Fig.2 – Propriedades das células estaminais
O trabalho com
células estaminais embrionárias (células ES, Embryonic Stem cells) de ratinho
abriram o caminho à investigação das células ES humanas que, dada a sua
capacidade de autorrenovação e diferenciação, têm um elevado potencial para uso
em terapia celular.
Para além das
células estaminais embrionárias, há ainda as células estaminais ‘’adultas’’,
que servem para manter as funções dos tecidos e órgãos onde estão presentes,
bem como reparar lesões nos tecidos em caso de trauma. (Fig. 3)
Fig. 3 - Fontes
de células estaminais embrionárias e adultas
Recentemente
foi descrita a criação de células estaminais pluripotentes induzidas (iPSC,
induced pluripotent stem cells) a partir de células somáticas humanas ou de
ratinho através da expressão forçada de fatores de transcrição definidos como
essenciais para a manutenção do estado de pluripotência das células ES. A
reprogramação de iPSC permite a obtenção
de células com as propriedades únicas das células ES, a partir de células
diferenciadas adultas do próprio paciente.
A
diferenciação das células estaminais humanas em cardiomiócitos surge como uma
possível solução para a regeneração do tecido cardíaco, bem como a sua
capacidade para melhorar a função cardíaca em modelos animais.
Os cardiomiócitos são as
fibras musculares cardíacas (Fig 4), normalmente uninucleadas, ramificadas, com
muitas mitocôndrias e sarcoplasma rico em colagénio.
Apresentam
discos intercalares, que fornecem pontos de fixação para as miofibrilas.
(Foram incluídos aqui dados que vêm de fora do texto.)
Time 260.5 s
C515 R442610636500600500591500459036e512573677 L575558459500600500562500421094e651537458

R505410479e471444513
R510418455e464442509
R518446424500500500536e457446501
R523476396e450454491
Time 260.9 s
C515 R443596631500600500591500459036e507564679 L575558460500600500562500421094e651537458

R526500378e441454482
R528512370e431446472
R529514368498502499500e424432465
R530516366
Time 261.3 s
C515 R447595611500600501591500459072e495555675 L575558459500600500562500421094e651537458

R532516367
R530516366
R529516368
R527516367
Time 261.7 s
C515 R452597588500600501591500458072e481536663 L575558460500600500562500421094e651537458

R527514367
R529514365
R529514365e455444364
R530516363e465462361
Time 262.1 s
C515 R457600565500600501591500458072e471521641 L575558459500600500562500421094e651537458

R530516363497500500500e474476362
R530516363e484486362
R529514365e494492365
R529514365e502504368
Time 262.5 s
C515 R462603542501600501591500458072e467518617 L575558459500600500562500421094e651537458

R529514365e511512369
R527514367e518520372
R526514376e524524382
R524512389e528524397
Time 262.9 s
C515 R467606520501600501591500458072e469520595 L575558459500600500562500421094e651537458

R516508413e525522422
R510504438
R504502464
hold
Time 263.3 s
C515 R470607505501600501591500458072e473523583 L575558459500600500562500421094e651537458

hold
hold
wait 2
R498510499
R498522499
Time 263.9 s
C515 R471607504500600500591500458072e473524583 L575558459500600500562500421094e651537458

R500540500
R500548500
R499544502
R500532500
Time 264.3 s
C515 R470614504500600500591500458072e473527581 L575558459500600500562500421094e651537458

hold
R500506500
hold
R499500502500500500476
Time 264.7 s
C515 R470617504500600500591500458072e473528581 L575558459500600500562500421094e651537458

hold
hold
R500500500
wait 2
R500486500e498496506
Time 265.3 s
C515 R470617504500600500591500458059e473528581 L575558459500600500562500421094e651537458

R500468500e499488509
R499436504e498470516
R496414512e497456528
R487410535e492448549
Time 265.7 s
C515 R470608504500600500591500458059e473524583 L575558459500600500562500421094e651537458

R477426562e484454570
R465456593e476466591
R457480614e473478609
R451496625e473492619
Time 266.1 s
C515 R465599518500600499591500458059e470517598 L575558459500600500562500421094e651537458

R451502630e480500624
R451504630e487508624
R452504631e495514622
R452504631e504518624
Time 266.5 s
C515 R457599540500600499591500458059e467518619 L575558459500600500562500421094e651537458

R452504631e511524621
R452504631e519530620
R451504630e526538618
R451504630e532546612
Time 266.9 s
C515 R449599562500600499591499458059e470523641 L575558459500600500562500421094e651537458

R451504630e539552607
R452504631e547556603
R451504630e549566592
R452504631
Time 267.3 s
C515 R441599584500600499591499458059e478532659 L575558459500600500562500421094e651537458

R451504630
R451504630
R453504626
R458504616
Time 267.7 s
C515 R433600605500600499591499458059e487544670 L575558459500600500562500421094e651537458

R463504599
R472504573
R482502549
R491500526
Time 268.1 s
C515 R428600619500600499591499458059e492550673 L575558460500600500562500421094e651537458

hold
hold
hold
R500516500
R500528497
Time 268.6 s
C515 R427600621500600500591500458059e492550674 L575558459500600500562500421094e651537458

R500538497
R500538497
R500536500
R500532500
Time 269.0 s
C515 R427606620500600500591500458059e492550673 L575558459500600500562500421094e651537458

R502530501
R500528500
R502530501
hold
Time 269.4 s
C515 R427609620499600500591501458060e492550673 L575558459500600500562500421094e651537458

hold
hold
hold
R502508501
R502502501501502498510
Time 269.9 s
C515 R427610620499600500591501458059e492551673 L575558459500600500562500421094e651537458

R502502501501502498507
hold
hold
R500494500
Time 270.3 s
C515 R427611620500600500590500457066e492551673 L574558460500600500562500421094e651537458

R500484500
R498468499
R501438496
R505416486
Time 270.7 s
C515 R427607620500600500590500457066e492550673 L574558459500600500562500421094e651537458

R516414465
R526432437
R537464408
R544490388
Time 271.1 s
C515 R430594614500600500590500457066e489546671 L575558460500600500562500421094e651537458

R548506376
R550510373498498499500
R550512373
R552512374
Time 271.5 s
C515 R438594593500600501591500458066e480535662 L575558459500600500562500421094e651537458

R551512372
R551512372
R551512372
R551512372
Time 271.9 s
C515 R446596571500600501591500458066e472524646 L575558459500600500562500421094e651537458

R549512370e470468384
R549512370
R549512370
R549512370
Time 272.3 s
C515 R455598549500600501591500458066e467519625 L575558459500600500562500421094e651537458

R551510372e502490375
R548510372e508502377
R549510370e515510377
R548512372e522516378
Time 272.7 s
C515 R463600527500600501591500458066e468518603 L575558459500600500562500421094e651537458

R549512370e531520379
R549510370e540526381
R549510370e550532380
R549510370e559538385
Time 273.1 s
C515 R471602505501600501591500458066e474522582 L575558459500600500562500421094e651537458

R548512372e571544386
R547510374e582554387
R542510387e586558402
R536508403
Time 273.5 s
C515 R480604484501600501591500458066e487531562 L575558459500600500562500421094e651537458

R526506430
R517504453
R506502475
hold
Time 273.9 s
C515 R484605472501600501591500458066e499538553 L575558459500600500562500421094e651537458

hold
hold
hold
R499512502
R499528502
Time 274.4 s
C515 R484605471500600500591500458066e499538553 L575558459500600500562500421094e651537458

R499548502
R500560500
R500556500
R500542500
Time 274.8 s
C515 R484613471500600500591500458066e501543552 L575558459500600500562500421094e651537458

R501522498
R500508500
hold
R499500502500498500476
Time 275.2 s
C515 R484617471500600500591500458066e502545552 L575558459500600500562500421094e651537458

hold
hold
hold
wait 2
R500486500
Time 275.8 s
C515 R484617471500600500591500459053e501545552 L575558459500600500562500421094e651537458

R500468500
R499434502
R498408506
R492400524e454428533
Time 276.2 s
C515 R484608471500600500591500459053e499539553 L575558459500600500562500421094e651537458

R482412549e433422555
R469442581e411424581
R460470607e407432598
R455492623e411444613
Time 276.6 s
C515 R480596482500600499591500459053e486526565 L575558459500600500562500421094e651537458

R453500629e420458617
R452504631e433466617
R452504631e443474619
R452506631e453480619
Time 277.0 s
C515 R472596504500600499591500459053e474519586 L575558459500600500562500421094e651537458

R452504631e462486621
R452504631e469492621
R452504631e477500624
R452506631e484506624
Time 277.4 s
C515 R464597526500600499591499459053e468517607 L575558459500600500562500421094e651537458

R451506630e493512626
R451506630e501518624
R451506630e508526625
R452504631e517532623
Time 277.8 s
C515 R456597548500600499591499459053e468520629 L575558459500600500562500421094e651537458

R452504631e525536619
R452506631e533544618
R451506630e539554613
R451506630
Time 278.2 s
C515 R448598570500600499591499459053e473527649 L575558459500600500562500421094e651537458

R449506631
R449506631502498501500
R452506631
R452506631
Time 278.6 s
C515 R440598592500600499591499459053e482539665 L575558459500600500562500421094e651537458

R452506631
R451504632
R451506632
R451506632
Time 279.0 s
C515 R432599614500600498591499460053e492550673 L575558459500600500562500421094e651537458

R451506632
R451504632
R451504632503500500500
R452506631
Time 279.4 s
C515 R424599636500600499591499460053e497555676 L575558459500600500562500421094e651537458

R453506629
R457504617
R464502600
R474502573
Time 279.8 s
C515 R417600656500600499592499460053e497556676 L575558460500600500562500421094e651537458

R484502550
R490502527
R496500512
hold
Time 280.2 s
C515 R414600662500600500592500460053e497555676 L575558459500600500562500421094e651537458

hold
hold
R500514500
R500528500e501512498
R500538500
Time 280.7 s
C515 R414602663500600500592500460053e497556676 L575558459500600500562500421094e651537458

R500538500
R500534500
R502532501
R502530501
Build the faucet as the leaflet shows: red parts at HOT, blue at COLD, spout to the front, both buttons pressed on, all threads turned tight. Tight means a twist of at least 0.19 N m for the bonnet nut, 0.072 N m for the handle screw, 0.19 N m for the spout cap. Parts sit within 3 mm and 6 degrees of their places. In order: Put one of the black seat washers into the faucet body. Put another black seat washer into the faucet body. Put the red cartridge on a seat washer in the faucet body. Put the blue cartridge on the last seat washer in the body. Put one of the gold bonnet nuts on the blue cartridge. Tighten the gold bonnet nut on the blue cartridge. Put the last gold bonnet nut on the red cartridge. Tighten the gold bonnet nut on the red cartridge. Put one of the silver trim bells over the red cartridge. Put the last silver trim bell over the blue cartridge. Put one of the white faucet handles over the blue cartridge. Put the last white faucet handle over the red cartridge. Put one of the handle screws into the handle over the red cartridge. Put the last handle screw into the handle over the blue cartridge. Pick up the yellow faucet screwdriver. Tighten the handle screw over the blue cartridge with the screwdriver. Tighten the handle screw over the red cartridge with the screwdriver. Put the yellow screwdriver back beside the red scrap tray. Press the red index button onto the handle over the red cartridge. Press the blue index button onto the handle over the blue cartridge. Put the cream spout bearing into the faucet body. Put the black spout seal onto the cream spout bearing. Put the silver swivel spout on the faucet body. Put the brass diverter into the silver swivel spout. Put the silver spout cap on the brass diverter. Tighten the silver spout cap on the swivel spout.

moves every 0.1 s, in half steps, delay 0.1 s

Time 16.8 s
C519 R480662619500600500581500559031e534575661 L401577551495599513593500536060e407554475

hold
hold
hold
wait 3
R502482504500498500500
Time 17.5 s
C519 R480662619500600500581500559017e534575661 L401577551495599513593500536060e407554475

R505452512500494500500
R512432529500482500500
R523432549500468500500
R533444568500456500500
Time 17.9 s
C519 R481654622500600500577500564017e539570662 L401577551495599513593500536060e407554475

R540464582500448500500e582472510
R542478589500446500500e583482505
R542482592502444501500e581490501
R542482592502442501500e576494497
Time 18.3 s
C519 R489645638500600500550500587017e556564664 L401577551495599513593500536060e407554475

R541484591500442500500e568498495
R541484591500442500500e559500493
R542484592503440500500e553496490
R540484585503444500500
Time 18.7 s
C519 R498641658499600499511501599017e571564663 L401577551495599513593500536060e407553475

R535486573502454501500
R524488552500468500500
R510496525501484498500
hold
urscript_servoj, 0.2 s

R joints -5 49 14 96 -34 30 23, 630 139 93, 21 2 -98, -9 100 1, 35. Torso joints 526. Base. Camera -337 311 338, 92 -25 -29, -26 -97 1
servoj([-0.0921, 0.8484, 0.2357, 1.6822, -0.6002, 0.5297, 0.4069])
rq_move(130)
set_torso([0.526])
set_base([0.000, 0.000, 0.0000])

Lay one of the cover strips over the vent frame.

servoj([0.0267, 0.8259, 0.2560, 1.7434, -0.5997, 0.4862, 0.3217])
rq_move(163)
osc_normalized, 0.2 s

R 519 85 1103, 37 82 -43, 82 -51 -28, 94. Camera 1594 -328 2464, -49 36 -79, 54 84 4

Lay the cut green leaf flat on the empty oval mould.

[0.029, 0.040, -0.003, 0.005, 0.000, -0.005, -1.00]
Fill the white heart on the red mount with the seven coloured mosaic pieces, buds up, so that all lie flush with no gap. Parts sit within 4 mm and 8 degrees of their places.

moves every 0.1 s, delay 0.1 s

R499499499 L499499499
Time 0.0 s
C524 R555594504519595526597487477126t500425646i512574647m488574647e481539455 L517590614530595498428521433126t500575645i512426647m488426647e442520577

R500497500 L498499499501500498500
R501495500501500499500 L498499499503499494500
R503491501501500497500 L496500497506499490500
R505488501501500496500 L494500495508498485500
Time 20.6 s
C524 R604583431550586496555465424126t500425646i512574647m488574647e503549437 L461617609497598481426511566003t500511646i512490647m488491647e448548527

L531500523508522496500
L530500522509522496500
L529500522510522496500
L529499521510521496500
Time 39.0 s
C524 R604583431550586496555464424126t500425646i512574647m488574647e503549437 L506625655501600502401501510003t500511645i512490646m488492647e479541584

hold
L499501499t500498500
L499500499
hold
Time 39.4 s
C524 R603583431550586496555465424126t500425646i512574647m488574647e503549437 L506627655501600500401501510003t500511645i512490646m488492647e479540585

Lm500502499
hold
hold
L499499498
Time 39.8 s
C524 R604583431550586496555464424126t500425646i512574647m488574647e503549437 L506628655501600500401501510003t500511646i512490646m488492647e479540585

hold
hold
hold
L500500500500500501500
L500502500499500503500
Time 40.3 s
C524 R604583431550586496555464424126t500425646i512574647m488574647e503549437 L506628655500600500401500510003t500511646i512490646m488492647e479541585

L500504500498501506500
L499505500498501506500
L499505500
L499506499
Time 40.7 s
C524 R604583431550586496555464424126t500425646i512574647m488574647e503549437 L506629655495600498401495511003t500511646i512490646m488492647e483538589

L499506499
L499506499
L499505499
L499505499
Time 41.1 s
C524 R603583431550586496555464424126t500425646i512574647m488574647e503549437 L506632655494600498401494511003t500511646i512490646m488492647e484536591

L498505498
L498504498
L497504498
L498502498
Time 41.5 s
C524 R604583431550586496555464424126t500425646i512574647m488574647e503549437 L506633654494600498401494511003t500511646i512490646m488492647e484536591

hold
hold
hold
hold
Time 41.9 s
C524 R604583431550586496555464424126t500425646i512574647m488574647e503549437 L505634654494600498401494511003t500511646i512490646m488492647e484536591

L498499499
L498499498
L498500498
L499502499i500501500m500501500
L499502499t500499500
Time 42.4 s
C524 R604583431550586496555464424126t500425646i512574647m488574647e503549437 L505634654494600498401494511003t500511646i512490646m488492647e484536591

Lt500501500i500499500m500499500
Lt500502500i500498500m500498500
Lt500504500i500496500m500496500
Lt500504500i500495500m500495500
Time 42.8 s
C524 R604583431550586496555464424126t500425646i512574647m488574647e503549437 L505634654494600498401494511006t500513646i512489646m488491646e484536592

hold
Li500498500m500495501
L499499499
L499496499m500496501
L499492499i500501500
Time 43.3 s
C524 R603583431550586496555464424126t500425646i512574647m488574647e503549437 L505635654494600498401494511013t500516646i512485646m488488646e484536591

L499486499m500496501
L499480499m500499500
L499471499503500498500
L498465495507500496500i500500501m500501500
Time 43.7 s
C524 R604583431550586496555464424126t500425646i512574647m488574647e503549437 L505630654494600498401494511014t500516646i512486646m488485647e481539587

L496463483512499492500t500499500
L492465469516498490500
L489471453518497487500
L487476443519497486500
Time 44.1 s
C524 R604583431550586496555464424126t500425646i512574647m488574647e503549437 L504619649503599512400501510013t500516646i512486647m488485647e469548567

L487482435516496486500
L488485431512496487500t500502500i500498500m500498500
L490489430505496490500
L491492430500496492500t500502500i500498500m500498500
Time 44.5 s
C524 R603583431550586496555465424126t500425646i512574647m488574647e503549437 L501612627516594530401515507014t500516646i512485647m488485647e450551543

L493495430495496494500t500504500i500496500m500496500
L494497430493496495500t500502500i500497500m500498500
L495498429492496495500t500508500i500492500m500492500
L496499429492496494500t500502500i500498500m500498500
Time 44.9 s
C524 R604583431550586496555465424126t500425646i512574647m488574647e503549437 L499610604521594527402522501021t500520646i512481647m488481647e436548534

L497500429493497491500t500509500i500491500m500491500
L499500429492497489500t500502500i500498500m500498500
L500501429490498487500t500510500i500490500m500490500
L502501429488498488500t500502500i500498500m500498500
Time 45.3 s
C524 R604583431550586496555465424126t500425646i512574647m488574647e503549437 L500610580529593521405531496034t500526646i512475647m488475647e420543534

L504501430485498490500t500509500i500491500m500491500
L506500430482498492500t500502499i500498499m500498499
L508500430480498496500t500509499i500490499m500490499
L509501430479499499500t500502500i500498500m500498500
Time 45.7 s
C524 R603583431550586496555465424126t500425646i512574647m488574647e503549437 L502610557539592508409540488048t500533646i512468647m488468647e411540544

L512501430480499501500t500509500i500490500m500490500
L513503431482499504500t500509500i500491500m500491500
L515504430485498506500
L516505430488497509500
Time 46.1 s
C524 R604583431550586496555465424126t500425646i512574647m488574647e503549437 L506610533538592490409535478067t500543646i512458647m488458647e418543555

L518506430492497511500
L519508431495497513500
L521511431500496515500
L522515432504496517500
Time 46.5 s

Permitem a disseminação extremamente rápida dos estímulos contrácteis de uma
célula para outra (fornecem áreas de baixa resistência elétrica para a rápida
propagação da excitação por todo o miocárdio) ® desse modo, as fibras adjacentes contraem-se quase
que simultaneamente, agindo portanto como um sincício funcional.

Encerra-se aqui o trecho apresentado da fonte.